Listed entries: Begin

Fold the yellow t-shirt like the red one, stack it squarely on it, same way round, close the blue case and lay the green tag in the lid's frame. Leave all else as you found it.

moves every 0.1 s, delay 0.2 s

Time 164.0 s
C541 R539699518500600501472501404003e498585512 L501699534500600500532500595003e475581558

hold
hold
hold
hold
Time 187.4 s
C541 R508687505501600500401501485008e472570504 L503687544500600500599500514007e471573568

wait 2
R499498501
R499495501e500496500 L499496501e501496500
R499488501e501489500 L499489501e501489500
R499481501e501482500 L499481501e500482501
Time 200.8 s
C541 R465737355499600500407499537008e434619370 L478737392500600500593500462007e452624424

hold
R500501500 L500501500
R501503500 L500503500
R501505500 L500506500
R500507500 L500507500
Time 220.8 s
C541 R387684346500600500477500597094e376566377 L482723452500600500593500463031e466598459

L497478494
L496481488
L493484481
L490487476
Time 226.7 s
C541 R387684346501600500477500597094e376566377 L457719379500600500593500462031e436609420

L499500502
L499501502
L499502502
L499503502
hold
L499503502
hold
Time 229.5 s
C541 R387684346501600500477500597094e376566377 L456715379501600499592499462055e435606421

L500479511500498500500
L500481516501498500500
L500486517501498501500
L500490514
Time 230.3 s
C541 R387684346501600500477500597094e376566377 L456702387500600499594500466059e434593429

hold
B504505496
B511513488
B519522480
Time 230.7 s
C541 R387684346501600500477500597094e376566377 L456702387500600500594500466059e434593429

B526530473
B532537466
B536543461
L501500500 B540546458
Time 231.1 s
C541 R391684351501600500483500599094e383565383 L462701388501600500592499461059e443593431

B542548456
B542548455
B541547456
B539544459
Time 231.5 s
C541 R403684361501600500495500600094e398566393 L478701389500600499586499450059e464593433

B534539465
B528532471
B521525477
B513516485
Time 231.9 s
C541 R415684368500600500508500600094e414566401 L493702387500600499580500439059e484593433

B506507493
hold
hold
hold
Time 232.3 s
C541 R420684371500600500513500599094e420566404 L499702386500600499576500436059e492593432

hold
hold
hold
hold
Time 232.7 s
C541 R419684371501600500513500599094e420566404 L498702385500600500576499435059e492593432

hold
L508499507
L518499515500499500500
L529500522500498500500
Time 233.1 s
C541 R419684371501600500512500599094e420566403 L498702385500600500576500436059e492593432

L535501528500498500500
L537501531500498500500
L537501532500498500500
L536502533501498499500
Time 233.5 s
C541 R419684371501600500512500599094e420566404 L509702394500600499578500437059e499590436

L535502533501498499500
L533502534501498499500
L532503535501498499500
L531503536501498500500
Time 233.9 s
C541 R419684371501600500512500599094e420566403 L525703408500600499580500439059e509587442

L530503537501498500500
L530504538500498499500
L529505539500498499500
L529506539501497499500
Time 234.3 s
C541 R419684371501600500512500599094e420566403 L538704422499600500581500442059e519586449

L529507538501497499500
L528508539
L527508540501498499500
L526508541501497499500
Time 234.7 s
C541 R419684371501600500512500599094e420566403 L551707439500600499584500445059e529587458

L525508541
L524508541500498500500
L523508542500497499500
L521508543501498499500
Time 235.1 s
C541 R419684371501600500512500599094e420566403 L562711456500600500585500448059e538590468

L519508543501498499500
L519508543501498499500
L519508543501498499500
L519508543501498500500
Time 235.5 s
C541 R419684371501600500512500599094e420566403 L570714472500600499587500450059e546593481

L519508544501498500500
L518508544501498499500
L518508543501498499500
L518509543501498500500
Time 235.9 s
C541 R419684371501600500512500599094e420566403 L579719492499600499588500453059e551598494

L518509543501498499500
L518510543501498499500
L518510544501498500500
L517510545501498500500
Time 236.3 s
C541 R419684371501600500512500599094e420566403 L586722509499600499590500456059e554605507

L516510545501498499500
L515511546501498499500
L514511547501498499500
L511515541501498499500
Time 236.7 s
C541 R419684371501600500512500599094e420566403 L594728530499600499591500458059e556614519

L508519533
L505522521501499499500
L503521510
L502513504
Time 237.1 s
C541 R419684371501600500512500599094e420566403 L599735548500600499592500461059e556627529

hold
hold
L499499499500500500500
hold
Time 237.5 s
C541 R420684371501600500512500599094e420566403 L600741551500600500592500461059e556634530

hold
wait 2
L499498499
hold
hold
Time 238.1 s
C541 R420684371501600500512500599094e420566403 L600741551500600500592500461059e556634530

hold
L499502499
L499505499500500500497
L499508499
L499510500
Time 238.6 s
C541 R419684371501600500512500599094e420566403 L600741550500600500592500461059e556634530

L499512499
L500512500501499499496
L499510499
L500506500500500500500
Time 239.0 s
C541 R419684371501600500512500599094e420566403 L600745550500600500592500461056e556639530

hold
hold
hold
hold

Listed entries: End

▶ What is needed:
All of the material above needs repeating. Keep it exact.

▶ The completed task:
Fold the yellow t-shirt like the red one, stack it squarely on it, same way round, close the blue case and lay the green tag in the lid's frame. Leave all else as you found it.

moves every 0.1 s, delay 0.2 s

Time 164.0 s
C541 R539699518500600501472501404003e498585512 L501699534500600500532500595003e475581558

hold
hold
hold
hold
Time 187.4 s
C541 R508687505501600500401501485008e472570504 L503687544500600500599500514007e471573568

wait 2
R499498501
R499495501e500496500 L499496501e501496500
R499488501e501489500 L499489501e501489500
R499481501e501482500 L499481501e500482501
Time 200.8 s
C541 R465737355499600500407499537008e434619370 L478737392500600500593500462007e452624424

hold
R500501500 L500501500
R501503500 L500503500
R501505500 L500506500
R500507500 L500507500
Time 220.8 s
C541 R387684346500600500477500597094e376566377 L482723452500600500593500463031e466598459

L497478494
L496481488
L493484481
L490487476
Time 226.7 s
C541 R387684346501600500477500597094e376566377 L457719379500600500593500462031e436609420

L499500502
L499501502
L499502502
L499503502
hold
L499503502
hold
Time 229.5 s
C541 R387684346501600500477500597094e376566377 L456715379501600499592499462055e435606421

L500479511500498500500
L500481516501498500500
L500486517501498501500
L500490514
Time 230.3 s
C541 R387684346501600500477500597094e376566377 L456702387500600499594500466059e434593429

hold
B504505496
B511513488
B519522480
Time 230.7 s
C541 R387684346501600500477500597094e376566377 L456702387500600500594500466059e434593429

B526530473
B532537466
B536543461
L501500500 B540546458
Time 231.1 s
C541 R391684351501600500483500599094e383565383 L462701388501600500592499461059e443593431

B542548456
B542548455
B541547456
B539544459
Time 231.5 s
C541 R403684361501600500495500600094e398566393 L478701389500600499586499450059e464593433

B534539465
B528532471
B521525477
B513516485
Time 231.9 s
C541 R415684368500600500508500600094e414566401 L493702387500600499580500439059e484593433

B506507493
hold
hold
hold
Time 232.3 s
C541 R420684371500600500513500599094e420566404 L499702386500600499576500436059e492593432

hold
hold
hold
hold
Time 232.7 s
C541 R419684371501600500513500599094e420566404 L498702385500600500576499435059e492593432

hold
L508499507
L518499515500499500500
L529500522500498500500
Time 233.1 s
C541 R419684371501600500512500599094e420566403 L498702385500600500576500436059e492593432

L535501528500498500500
L537501531500498500500
L537501532500498500500
L536502533501498499500
Time 233.5 s
C541 R419684371501600500512500599094e420566404 L509702394500600499578500437059e499590436

L535502533501498499500
L533502534501498499500
L532503535501498499500
L531503536501498500500
Time 233.9 s
C541 R419684371501600500512500599094e420566403 L525703408500600499580500439059e509587442

L530503537501498500500
L530504538500498499500
L529505539500498499500
L529506539501497499500
Time 234.3 s
C541 R419684371501600500512500599094e420566403 L538704422499600500581500442059e519586449

L529507538501497499500
L528508539
L527508540501498499500
L526508541501497499500
Time 234.7 s
C541 R419684371501600500512500599094e420566403 L551707439500600499584500445059e529587458

L525508541
L524508541500498500500
L523508542500497499500
L521508543501498499500
Time 235.1 s
C541 R419684371501600500512500599094e420566403 L562711456500600500585500448059e538590468

L519508543501498499500
L519508543501498499500
L519508543501498499500
L519508543501498500500
Time 235.5 s
C541 R419684371501600500512500599094e420566403 L570714472500600499587500450059e546593481

L519508544501498500500
L518508544501498499500
L518508543501498499500
L518509543501498500500
Time 235.9 s
C541 R419684371501600500512500599094e420566403 L579719492499600499588500453059e551598494

L518509543501498499500
L518510543501498499500
L518510544501498500500
L517510545501498500500
Time 236.3 s
C541 R419684371501600500512500599094e420566403 L586722509499600499590500456059e554605507

L516510545501498499500
L515511546501498499500
L514511547501498499500
L511515541501498499500
Time 236.7 s
C541 R419684371501600500512500599094e420566403 L594728530499600499591500458059e556614519

L508519533
L505522521501499499500
L503521510
L502513504
Time 237.1 s
C541 R419684371501600500512500599094e420566403 L599735548500600499592500461059e556627529

hold
hold
L499499499500500500500
hold
Time 237.5 s
C541 R420684371501600500512500599094e420566403 L600741551500600500592500461059e556634530

hold
wait 2
L499498499
hold
hold
Time 238.1 s
C541 R420684371501600500512500599094e420566403 L600741551500600500592500461059e556634530

hold
L499502499
L499505499500500500497
L499508499
L499510500
Time 238.6 s
C541 R419684371501600500512500599094e420566403 L600741550500600500592500461059e556634530

L499512499
L500512500501499499496
L499510499
L500506500500500500500
Time 239.0 s
C541 R419684371501600500512500599094e420566403 L600745550500600500592500461056e556639530

hold
hold
hold
hold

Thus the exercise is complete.